Tencent's AI Lab recently released a new paper. I was planning to comment on it yesterday, but I initially put it aside because the topic seemed a bit "sensitive" at first glance. After re-reading the paper this morning, I realized there's much to discuss, so I decided to update with this piece and postpone the previously planned topic.
A quick preview: the next topic will be about "wearable AI."
First, the paper is titled Scaling Synthetic Data Creation with 1,000,000,000 Personas. It essentially discusses how to utilize 1 billion "personas" to produce synthetic data at a massive scale.
Part of the data is open-sourced, and the project address is:
https://github.com/tencent-ailab/persona-hub
Looking at the title, you can likely guess the "sensitive" point I mentioned: these 1 billion personas are actually abstracted from real "web data." From a purely technical and research perspective, this is a fantastic idea and exactly what big tech companies should be doing. However, from a data security perspective, the original data sources are somewhat vague, and the processing details are lacking.
Even the project team repeatedly mentioned various ethical risks; therefore, in their open-source project and synthetic datasets, they only included 200,000 personas.
Getting back to the point, I believe a company like Tencent, which has dealt with "sensitive" information for over twenty years, wouldn't make a rookie mistake. So, the following analysis focuses purely on technology and application prospects.
- What is this project?
Above is a schematic from the paper. To summarize in one sentence: through "role-playing," large models generate data for training and fine-tuning across various fields, including mathematical problems, reasoning tasks, fine-tuning instructions, knowledge, game NPCs, and function calls (tools), etc.
- What exactly is a Persona?
A persona is a form of role-play, but these roles are extracted from real "web data" to represent the characteristics of certain types of people. In this project, they manifest as descriptions like "who someone is and what their job is." Simply put, they are prompts. If you are somewhat familiar with LLM prompting, you know we often ask models: "Assume you are [X], please help me with [Y]." This "Persona" is the embodiment of those prompts.
- Why use "Persona" prompts?
The paper includes a diagram, but in the era of Claude 3.5, 2D images feel too ordinary. So, I asked the model to generate a demonstration animation for me.

To explain:
We often say LLMs are "compressors." What are they compressing? Knowledge! (As I wrote before the OpenAI livestream demo).

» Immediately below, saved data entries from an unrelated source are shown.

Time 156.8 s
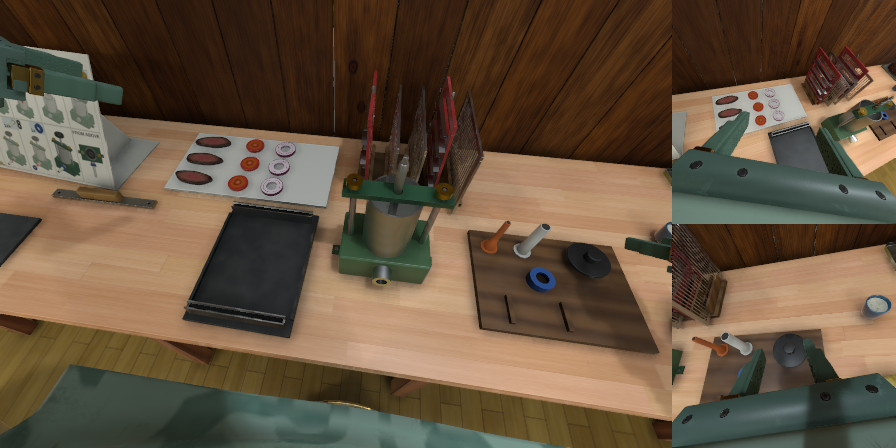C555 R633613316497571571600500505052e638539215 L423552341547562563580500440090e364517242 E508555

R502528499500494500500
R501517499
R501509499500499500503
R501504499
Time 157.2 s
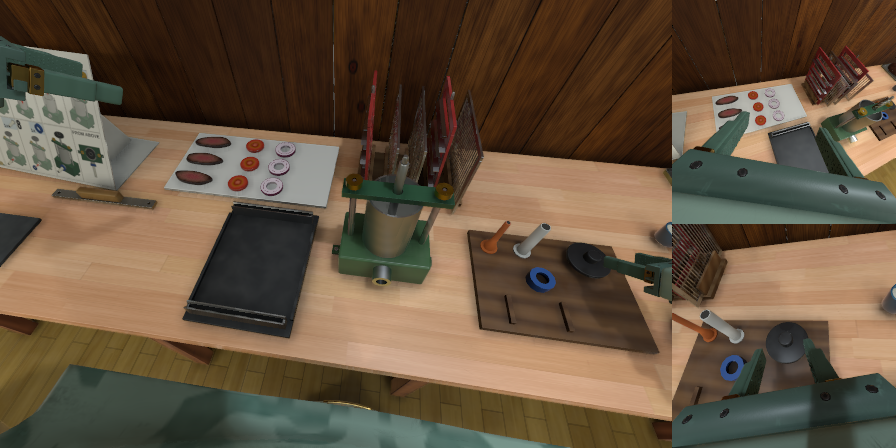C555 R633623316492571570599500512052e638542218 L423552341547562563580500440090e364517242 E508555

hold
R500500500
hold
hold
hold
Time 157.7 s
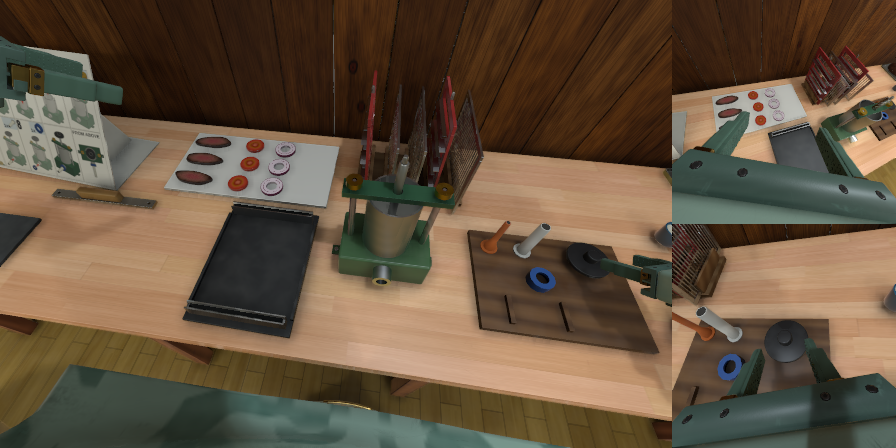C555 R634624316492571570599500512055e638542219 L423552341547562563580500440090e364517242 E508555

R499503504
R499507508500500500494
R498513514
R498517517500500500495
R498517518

This means the model training process involves compressing vast amounts of knowledge into the parameters of a neural network.
The generation process of an LLM is "decompression," restoring those parameter weights (which only the model understands) back into "knowledge" that humans can understand (hence the saying "generation implies understanding").
However, models are incredibly massive. How do we make them "decompress" effectively and accurately? This relies on prompts and the attention mechanism.
By using Persona prompts, we activate information in the model that has a higher correlation with specific knowledge areas, thereby "decompressing" more "accurate" knowledge. This is the goal of this paper.
- How is the performance?

The above is a summary by Claude 3.5; it is very accurate, and the data is correct. The conclusion is that after fine-tuning a Qwen2-7B model with synthetic math problems, its math score reached 64.9%, exceeding early versions of GPT-4 Turbo.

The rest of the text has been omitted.